I’m trying that using BeautifulSoup with Python, been trying for days, also googling.

How can this be done?

Asked By: W01v3n

||

Answers:

This is how I would do it, I will get all the h2, p tags and iterate through them saving the last h2 tag content and tying it to the paragraphs next to it.

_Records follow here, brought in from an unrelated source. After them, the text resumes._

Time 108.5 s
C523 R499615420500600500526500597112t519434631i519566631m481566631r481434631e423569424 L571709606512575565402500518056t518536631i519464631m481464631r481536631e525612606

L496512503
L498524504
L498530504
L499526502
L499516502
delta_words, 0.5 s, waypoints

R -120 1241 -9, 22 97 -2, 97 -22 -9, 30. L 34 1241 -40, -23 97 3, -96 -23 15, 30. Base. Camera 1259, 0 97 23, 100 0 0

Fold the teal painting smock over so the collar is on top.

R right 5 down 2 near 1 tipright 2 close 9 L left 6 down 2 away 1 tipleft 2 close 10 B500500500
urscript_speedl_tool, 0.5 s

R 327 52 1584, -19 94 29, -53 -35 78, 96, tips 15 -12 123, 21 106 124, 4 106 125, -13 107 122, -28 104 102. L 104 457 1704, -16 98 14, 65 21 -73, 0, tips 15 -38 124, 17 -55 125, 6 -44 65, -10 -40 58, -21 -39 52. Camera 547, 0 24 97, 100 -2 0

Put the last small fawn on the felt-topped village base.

from bs4 import BeautifulSoup

html = '''
<h2>Heading Text1</h2>

<p>Paragraph1</p>
<p>Paragraph2</p>

<h2>Heading Text2</h2>

<p>Paragraph3</p>
<p>Paragraph4</p>
<p>Paragraph5</p>
'''

soup = BeautifulSoup(html, 'html.parser')

dict_to_save = {}

# find all the 'h2' and 'p' tags
for tag in soup(['h2','p']):
    # if 'h2' tag save it into a variable named header
    if tag.name == 'h2':
        header = tag.text.strip()

    # if not 'h2' tag add this paragraph to the last header
    else:
        dict_to_save[header] = dict_to_save.get(header, []) + [tag.text.strip()]

print(dict_to_save)
{'Heading Text1': ['Paragraph1', 'Paragraph2'],
 'Heading Text2': ['Paragraph3', 'Paragraph4', 'Paragraph5']}
Answered By: Hanna

You could get your goal while working with a dict and .find_previous() – Iterate all <p>, find its previous <h2> and set it as key in your dict, than simply append the texts to its list:

d = {}
for p in soup.select('p'):
    if p.find_previous('h2'):
        if d.get(p.find_previous('h2').text) == None:
            d[p.find_previous('h2').text]=[]
    else:
        continue
    d[p.find_previous('h2').text].append(p.text)

Example

from bs4 import BeautifulSoup

html = '''
<p>Any Other Paragraph</p>
<h2>Heading Text1</h2>

<p>Paragraph1</p>
<p>Paragraph2</p>

<h2>Heading Text2</h2>

<p>Paragraph3</p>
<p>Paragraph4</p>
<p>Paragraph5</p>
'''
soup = BeautifulSoup(html)

d = {}
for p in soup.select('p'):
    if p.find_previous('h2'):
        if d.get(p.find_previous('h2').text) == None:
            d[p.find_previous('h2').text]=[]
    else:
        continue
    d[p.find_previous('h2').text].append(p.text)
d

Output

{'Heading Text1': ['Paragraph1', 'Paragraph2'],
 'Heading Text2': ['Paragraph3', 'Paragraph4', 'Paragraph5']}
Answered By: HedgeHog

This is almost identical to the question posed yesterday. You can solve this in few different ways. Here is how I would do it:

from bs4 import BeautifulSoup

html = """
<h2>Heading Text1</h2>

<p>Paragraph1</p>
<p>Paragraph2</p>

<h2>Heading Text2</h2>

<p>Paragraph3</p>
<p>Paragraph4</p>
<p>Paragraph5</p>

<h2>Heading Text3</h2>

<p>Paragraph6</p>
<p>Paragraph7</p>
<p>Paragraph8</p>
<p>Paragraph9</p>
"""

soup = BeautifulSoup(html,"html.parser")
data_dict = {}
for item in soup.select("h2"):
    header = item.get_text(strip=True)
    content = []
    for i in item.next_siblings:
        if i.name=="h2": break
        content.extend([x for x in i.stripped_strings])
    data_dict[header] = content

print(data_dict)
Answered By: MITHU